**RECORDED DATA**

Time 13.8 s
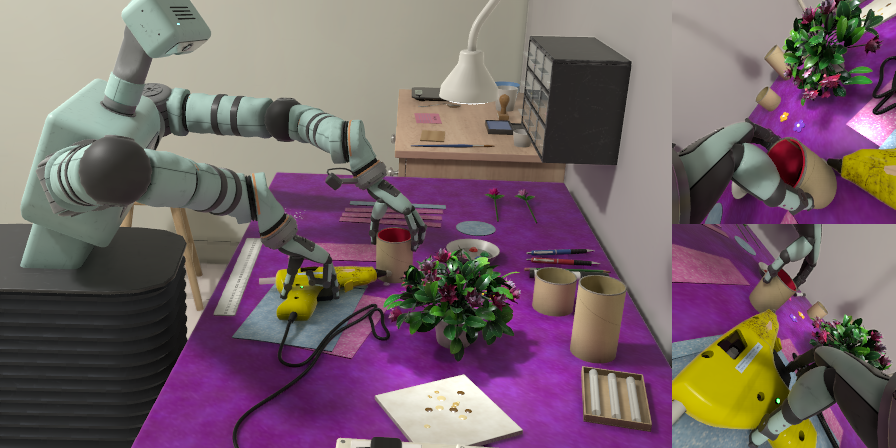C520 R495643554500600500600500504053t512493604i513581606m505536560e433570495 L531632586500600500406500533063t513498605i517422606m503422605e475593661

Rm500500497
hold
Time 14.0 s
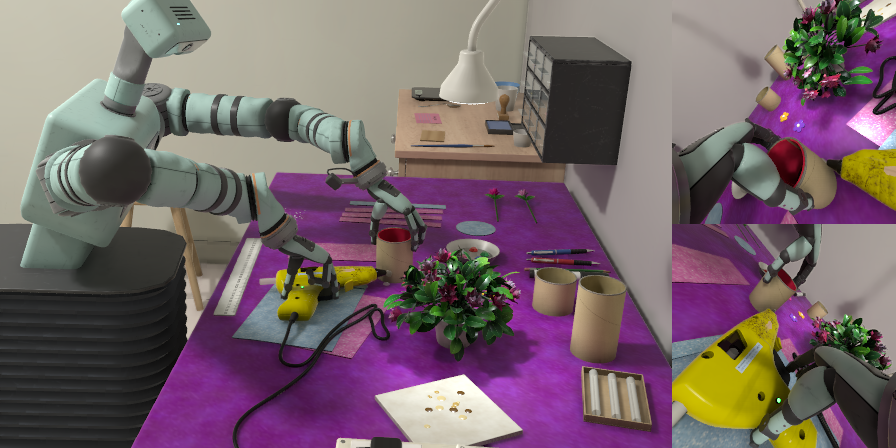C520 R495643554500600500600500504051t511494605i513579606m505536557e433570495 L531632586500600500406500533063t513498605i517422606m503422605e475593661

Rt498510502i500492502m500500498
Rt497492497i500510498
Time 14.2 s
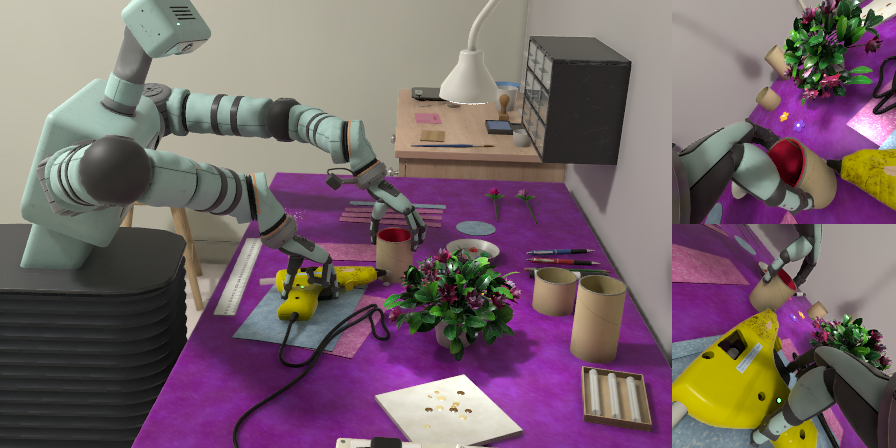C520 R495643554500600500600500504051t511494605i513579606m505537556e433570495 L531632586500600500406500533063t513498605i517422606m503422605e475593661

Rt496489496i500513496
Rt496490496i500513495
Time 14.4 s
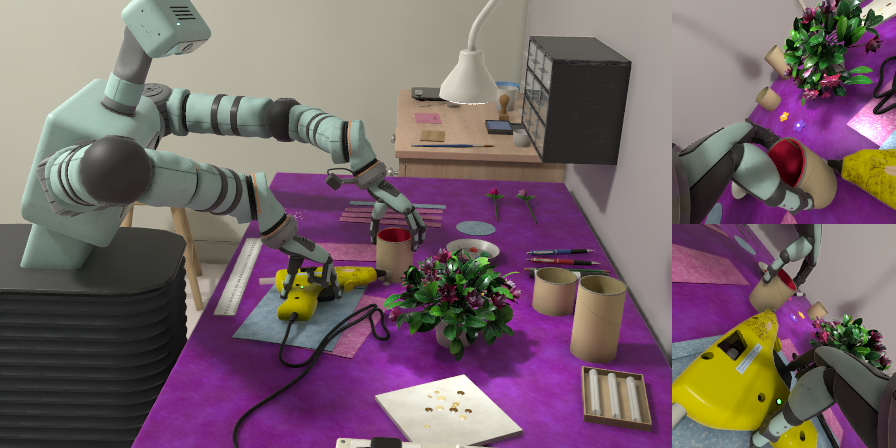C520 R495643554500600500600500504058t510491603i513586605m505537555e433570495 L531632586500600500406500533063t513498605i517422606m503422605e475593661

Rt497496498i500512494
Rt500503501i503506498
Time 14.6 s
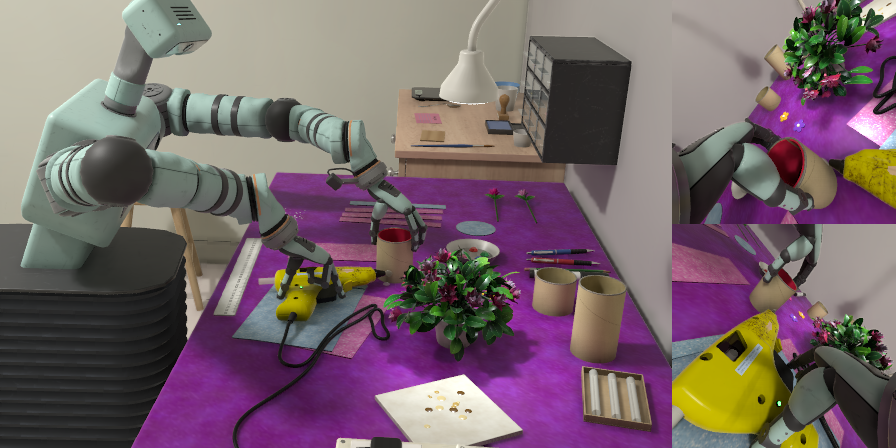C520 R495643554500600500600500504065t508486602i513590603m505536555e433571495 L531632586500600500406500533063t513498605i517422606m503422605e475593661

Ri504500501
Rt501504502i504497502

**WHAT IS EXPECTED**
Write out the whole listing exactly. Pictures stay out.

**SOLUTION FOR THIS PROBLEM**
Time 13.8 s
C520 R495643554500600500600500504053t512493604i513581606m505536560e433570495 L531632586500600500406500533063t513498605i517422606m503422605e475593661

Rm500500497
hold
Time 14.0 s
C520 R495643554500600500600500504051t511494605i513579606m505536557e433570495 L531632586500600500406500533063t513498605i517422606m503422605e475593661

Rt498510502i500492502m500500498
Rt497492497i500510498
Time 14.2 s
C520 R495643554500600500600500504051t511494605i513579606m505537556e433570495 L531632586500600500406500533063t513498605i517422606m503422605e475593661

Rt496489496i500513496
Rt496490496i500513495
Time 14.4 s
C520 R495643554500600500600500504058t510491603i513586605m505537555e433570495 L531632586500600500406500533063t513498605i517422606m503422605e475593661

Rt497496498i500512494
Rt500503501i503506498
Time 14.6 s
C520 R495643554500600500600500504065t508486602i513590603m505536555e433571495 L531632586500600500406500533063t513498605i517422606m503422605e475593661

Ri504500501
Rt501504502i504497502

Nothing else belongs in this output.